Intuition and Mathematical Framing

• Many comments center on the idea that a signal is a linear combination of basis functions; sine waves are just a convenient orthogonal basis, not uniquely special.
• Several people emphasize the linear algebra view: Fourier transform as a change of basis in an infinite-dimensional vector (Hilbert) space; the integral kernel acts like a “continuous matrix”.
• Sines/complex exponentials are highlighted as eigenfunctions of linear, time-invariant and derivative operators, explaining why they simplify differential equations and physical models.

Band-limiting, Sampling, and Gibbs Phenomenon

• Debate over “every signal can be recreated by sines”: clarification that perfect reconstruction from samples requires band-limiting (Nyquist), but Fourier representations exist more generally, sometimes with infinitely many components and/or infinite duration.
• Distinction between band-limiting/aliasing and Gibbs ringing: commenters note Gibbs arises from rectangular windows / sinc kernels with infinite support, not from band-limiting per se.
• Short-time/windowed Fourier transforms (STFT) are discussed as the practical answer for streaming/time-local analysis, with trade-offs between time and frequency resolution.

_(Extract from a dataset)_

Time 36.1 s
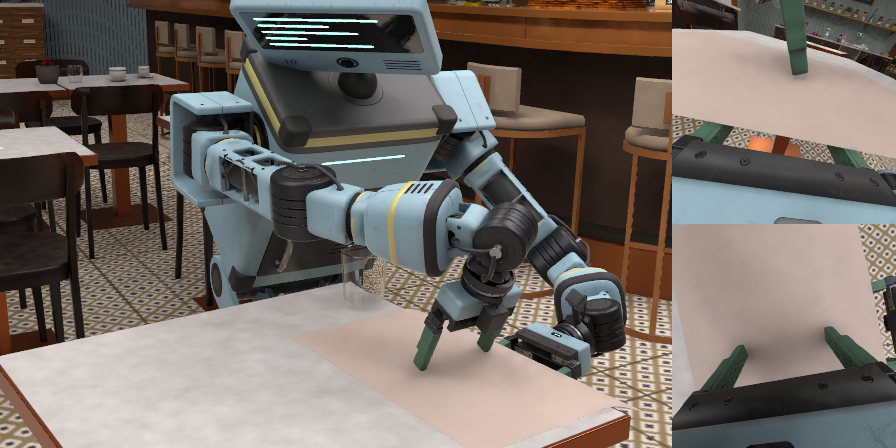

Fourier, Quantum Mechanics, and Physics

• Position and momentum in quantum mechanics are noted as a Fourier pair; Heisenberg uncertainty is seen as a bandwidth–duration trade-off.
• Some speculative discussion links Planck scales and the universe’s finite extent to Fourier limits, flagged as “fun to think about,” not settled physics.
• More generally, many real-world systems are governed by differential equations and often oscillatory, making Fourier analysis natural and pervasive.

Fourier vs. Laplace, Wavelets, and Other Transforms

• Multiple comments argue Laplace and z-transforms are under-popularized despite being heavily used in control theory and EE; Laplace is viewed as more specialized with nicer convergence in some cases.
• Wavelets are discussed as better for non-stationary signals and certain applications, but with a narrower niche, sometimes displaced by modern ML.
• Mentions of fractional Fourier, linear canonical transforms, generating functions, and Lomb–Scargle periodograms broaden the transform “family tree”.

Applications, Compression, and Sparsity

• Uses cited include signal processing, analog electronics, control, image/audio/video compression (JPEG/DCT, MP3), OFDM, manga downscaling, color e-ink, Amazon rating heuristics, and astrophysics.
• Disagreement over “removing high frequencies doesn’t drastically change images”: one side says it produces noticeable blurring; others respond that perceptual coding mainly discards detail humans perceive weakly (especially chroma).
• Several note that many real-world signals are sparse in frequency space, which explains the power of Fourier-based compression and analysis.

Learning, Teaching, and Resources

• Strong recommendations for visual/interactive explanations: 3Blue1Brown, BetterExplained, MIT Signals & Systems lectures, explorable Fourier demos, various personal visualizations and tools.
• Some criticism that the article (and some videos) show what the FT does but not deeply why it works or how one might have invented it.
• Anecdotes from engineering education: heavy manual transform work pre-CAS, and regret from some software engineers who dismissed algebra/analysis as “useless” but later saw its relevance.